My Personal Life

I was the first child, the first grandchild and the first niece. Given the name Jeanne Pauline Dino Llave, I was a joy and happiness to my family. I’m now 19 years old of age and the eldest among four siblings of Ma. Cristi Dino Llave and Jaime Marqueses Llave. I was brought to the world on the morning of April 26, 1995 at Ziga Memorial Hospital formerly Tabaco General Hospital, Tabaco City, Albay. I have three other younger siblings namely Ma. Jemiline Llave, Christian Kevin Llave and Clara Llave.

At the age of six, my father passed away, and not a year later my mother lived with another man, leaving us in the care of our grandparents. At a very young age, I started to see and know things that most of my ages that time doesn’t even comprehend. Innocence was taken away from my young vocabulary. I took up my grade school at Baranghawon Elementary School where I graduated as salutatorian and pursued my high school degree at Tabaco National High School. Throughout those ten years, I suffered a lot of losses, pain, regrets and disappointments. For some, they could see it as a very miserable life. But I think otherwise.

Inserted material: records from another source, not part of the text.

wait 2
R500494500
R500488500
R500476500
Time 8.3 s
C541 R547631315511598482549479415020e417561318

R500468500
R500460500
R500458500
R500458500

Upon graduating, I stopped for a whole year to work and then continued with my college education through the aid of my blood relatives living here in Cavite. I’m currently taking up my second year in BS Accountancy course here at Imus Institute.

Like most teenagers, I enjoy spending my leisure time on doing my favorite hobbies. Reading books and novels, writing stories, drawing and surfing the net are my frequent time killers. I’m into music and dancing as well, though I’m not that good in both. Most of my time is usually spent on pondering random thoughts like wondering what lies ahead my future or trying to understand some things that I sometimes fail to grasp at times.

Mentioning about future, I envision my life to be something completely different from what I’ve lived in the past 19 years. I want to see myself on that stage holding my diploma not as a future CPA but a future Architect like my deceased father. I want to see myself walking down that aisle on my most prettiest with the only guy whom I’ll vow to God to spend the rest of my life with. I want to be a caring and loving wife to him, a good mother to my future children and most importantly, to be a good and responsible daughter and sister to my mother and siblings. I want to see them successful in their career choice and to have a blessed and fruitful life as well. I want to be a woman of confidence, reputation, dignity and independence. I want to let my dreams happen. I want to do good service to my people and to God who, of all people, had always been there to guide me and love me on my weakest and darkest journey. Most importantly, I want to see my sole purpose unfolds in front my own eyes.

But for now, my goal is to finished my studies and build a career for my own. I want to dream even bigger dreams. I want to enjoy my youthful years to explore and learn new things. I want to know more about what I can do, make risk and make mistakes. I want to build relationships, build strong bonds with people around me and have a positive mindset at all times. Most importantly, I want to be a responsible Christian youth and to continue my service to God and build an even stronger relationship with Him.